Following a divorce, Angelou married South African Vus Make and she gave up her career for her husband. The couple moved to Ghana for a time, but America called to Angelou. 
She returned stateside to work with Martin Luther King Jr. and Malcolm X.
And she began writing in earnest.
I was extremely fortunate to get this book both in paper form and on CD. The problem is, I can’t decide which one to recommend to you. I loved them both.
On one hand, I enjoy listening to Dion Graham, the narrator on the audiobook. Graham’s voice itself is like poetry, and his strong performance brings Angelou’s experiences to life. 
On the other hand, I can’t imagine missing out on the photographs included in the book. Friends and followers of Angelou alike will find rarely-before-seen pictures in here, including some from Angelou’s early years and of her family.
As Angelou proceeds through her 80th decade, either of the versions of this wonderful, rich book would be great ways to fete her. 
“Maya Angelou: A Glorious Celebration” is a book about a life lived and one you will definitely enjoy.
 
‘SUCKAH’ REVIEW
How to Duck a Suckah” by Big Boom, 2008, Fireside Books, $15/$17.50 Canada, 175 pages: Your last relationship started out well, but it fizzled, fast. Sound familiar? Maybe you’ve been looking for Mr. Right in the wrong places. In the new book “How to Duck a Suckah” by Big Boom, you’ll learn first-hand ditching advice from a former suckah.
Big Boom says that he’s done some things in his day that you wouldn’t believe. That’s because he was a young suckah. By “suckah,” he means a man who has a serious relationship but cheats on his woman. Boom says there are lots of things you can do to avoid suckahs. First, he says, take time to learn who you really are. Then be true to the person you know yourself to be.

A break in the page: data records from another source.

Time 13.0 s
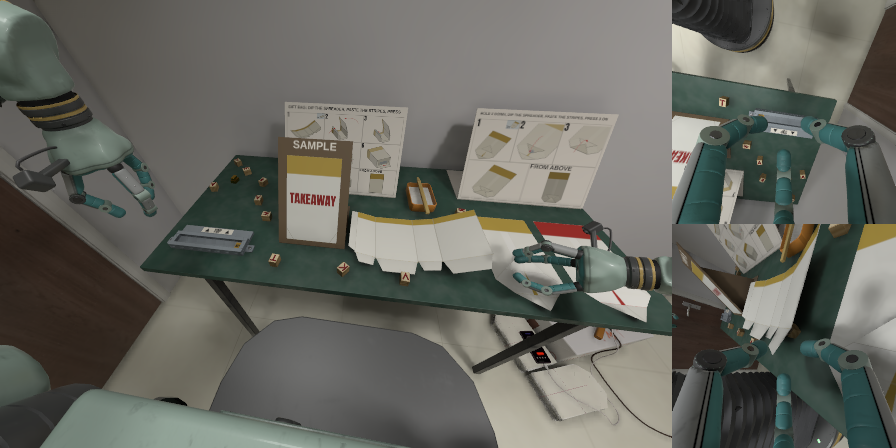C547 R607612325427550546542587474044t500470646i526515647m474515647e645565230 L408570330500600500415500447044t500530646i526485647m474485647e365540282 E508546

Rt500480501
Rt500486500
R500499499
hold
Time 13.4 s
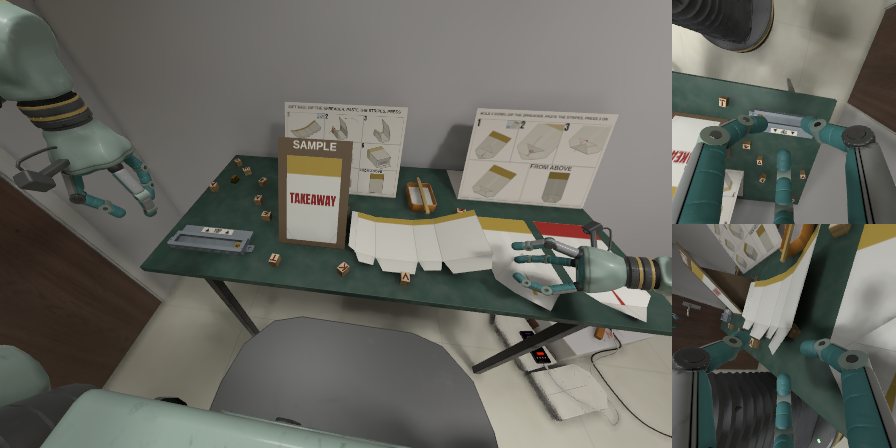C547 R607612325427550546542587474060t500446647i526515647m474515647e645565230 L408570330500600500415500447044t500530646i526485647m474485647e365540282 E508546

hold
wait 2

Once you find a man you think you can love forever, be safe and don’t let your new man rush you into something that makes you uncomfortable. Dig into his history and find out who he is. Let’s say you found someone you love, but he turned out to be a true suckah. What next? Boom says you should never put up with abuse of any sort. Get out of a bad relationship, fast. Most of all, enjoy being a woman. Pick yourself up when things get lousy, and get back into the race. There are good men out there.

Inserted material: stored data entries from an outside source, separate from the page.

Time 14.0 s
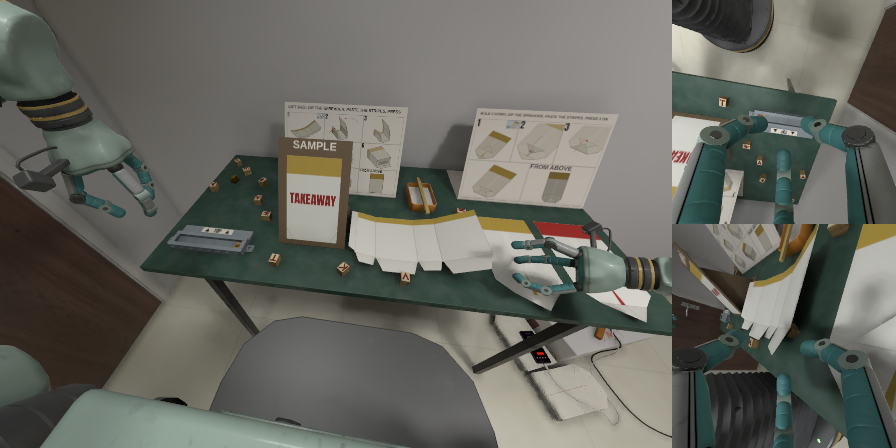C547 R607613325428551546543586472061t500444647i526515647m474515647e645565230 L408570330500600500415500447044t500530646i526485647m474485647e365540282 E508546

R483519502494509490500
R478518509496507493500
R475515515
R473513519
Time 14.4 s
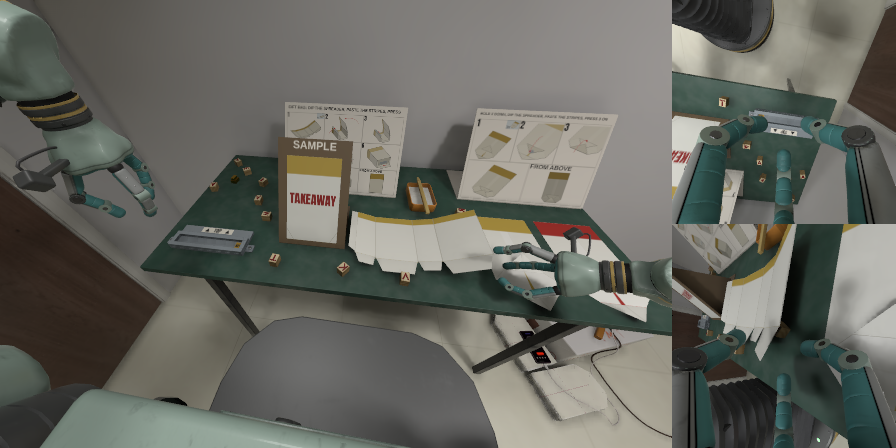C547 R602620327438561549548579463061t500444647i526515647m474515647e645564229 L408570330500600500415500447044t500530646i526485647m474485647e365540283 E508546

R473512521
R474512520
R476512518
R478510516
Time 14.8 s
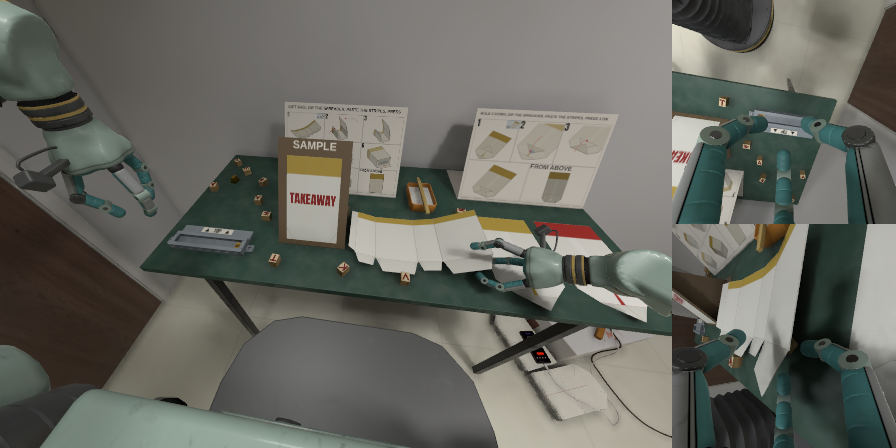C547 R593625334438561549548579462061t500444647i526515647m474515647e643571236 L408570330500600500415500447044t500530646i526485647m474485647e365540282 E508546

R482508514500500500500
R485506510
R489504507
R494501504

Oh, my. I had such high hopes for this book.
“How to Duck a Suckah” seems to be written with a woman’s best interests in mind; in fact, author Big Boom calls himself “The Bodyguard for Women’s Hearts.” He gives some good advice, but he also gives plenty of bad.
Why, for instance, does his book take readers from supposedly-real “Pimp Rules” to the necessity for nice, matching underwear? Child-rearing advice is in here, but I didn’t see how that related to ditching a man. Neither did misogynistic statements like “Girls follow, men lead. Girls are not supposed to be in the front” and “We (men) don’t need that … talking, because you are the one who got this mess started, anyway.” Despite the title, I thought much of Boom’s advice was more about making an overly-demanding man happy and less about how to get rid of an unwanted boyfriend or pest.
“How to Duck a Suckah” is not the light-hearted book I had hoped it would be. Instead, it’s scattered and not very useful to women who know their minds. Unless you’re in an abusive relationship that you honestly, truly don’t know how to escape, consider this a book to duck. 
 
TERRI SCHLICHENMEYER has been reading since she was 3 years old and never goes anywhere without a book. She lives on a hill in Wisconsin with two dogs and 11,000 books.